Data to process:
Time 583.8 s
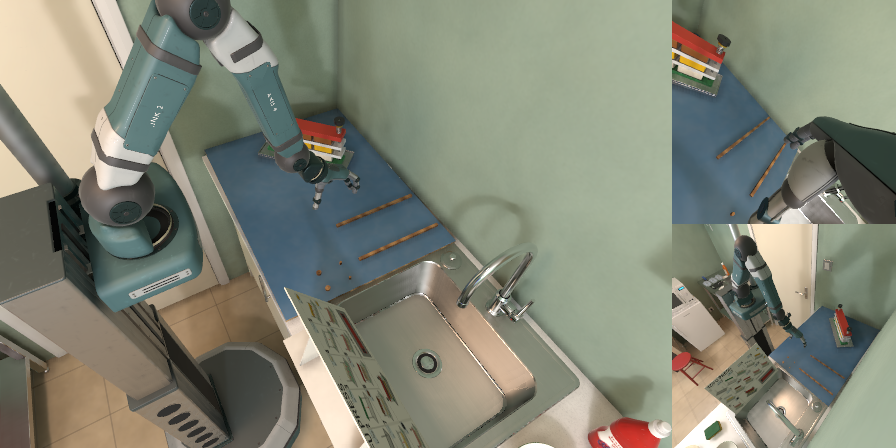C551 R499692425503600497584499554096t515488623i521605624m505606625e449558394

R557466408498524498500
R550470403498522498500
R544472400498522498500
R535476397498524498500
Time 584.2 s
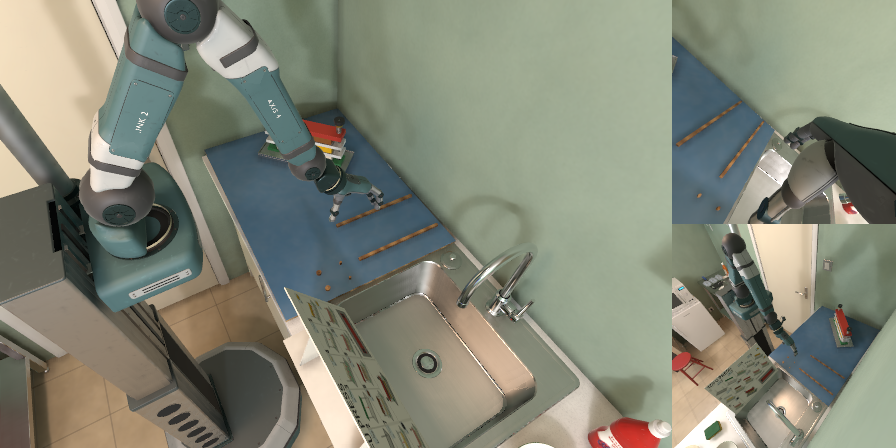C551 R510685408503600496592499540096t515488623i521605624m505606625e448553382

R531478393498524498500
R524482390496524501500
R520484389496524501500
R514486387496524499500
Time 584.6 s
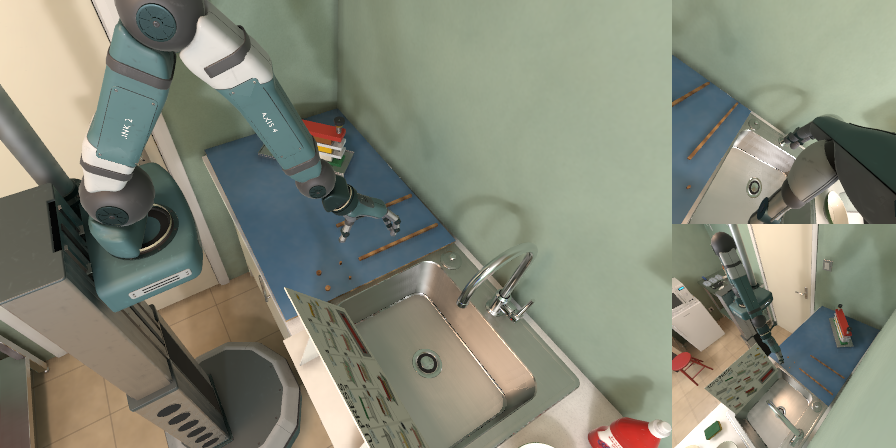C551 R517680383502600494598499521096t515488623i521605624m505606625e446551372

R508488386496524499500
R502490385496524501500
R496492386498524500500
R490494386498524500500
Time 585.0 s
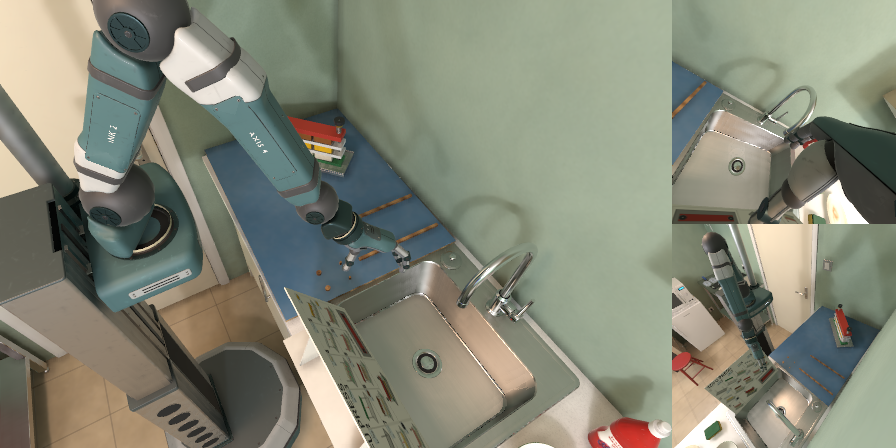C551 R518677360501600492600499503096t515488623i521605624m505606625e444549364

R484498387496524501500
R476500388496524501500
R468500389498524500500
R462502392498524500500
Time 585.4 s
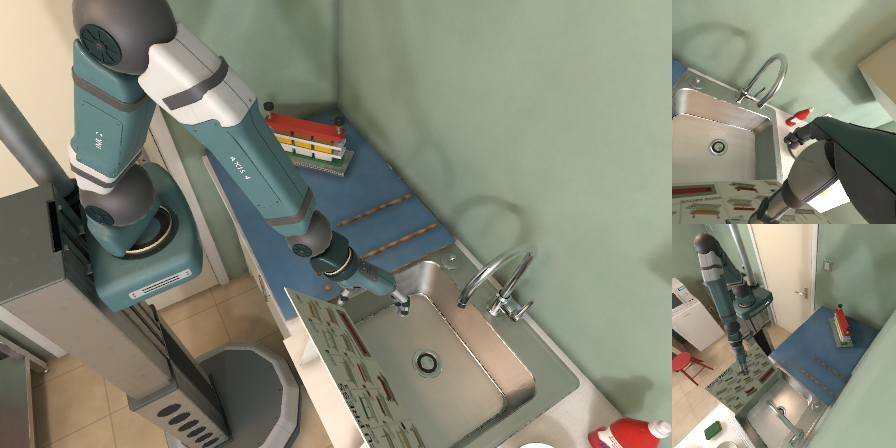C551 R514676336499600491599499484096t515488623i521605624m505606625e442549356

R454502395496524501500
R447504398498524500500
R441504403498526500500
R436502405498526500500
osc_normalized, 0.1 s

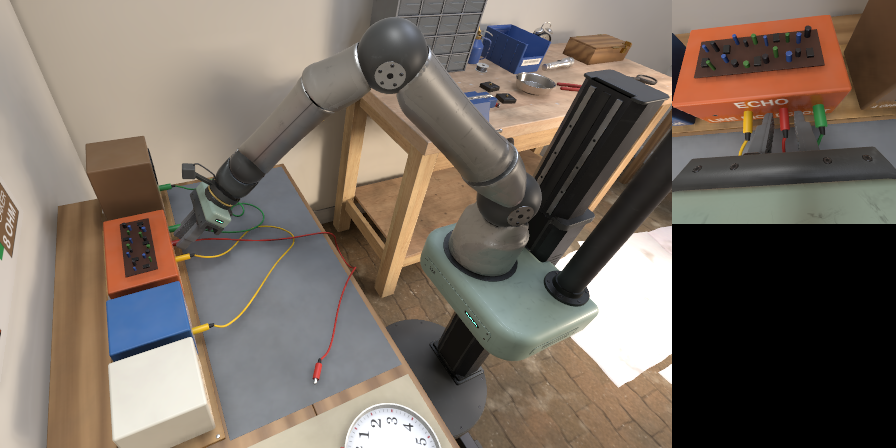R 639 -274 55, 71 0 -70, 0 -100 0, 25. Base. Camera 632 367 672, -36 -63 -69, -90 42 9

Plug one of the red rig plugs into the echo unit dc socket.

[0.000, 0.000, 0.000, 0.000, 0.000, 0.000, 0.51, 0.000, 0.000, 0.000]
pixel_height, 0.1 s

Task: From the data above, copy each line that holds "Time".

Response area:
Time 583.8 s
Time 584.2 s
Time 584.6 s
Time 585.0 s
Time 585.4 s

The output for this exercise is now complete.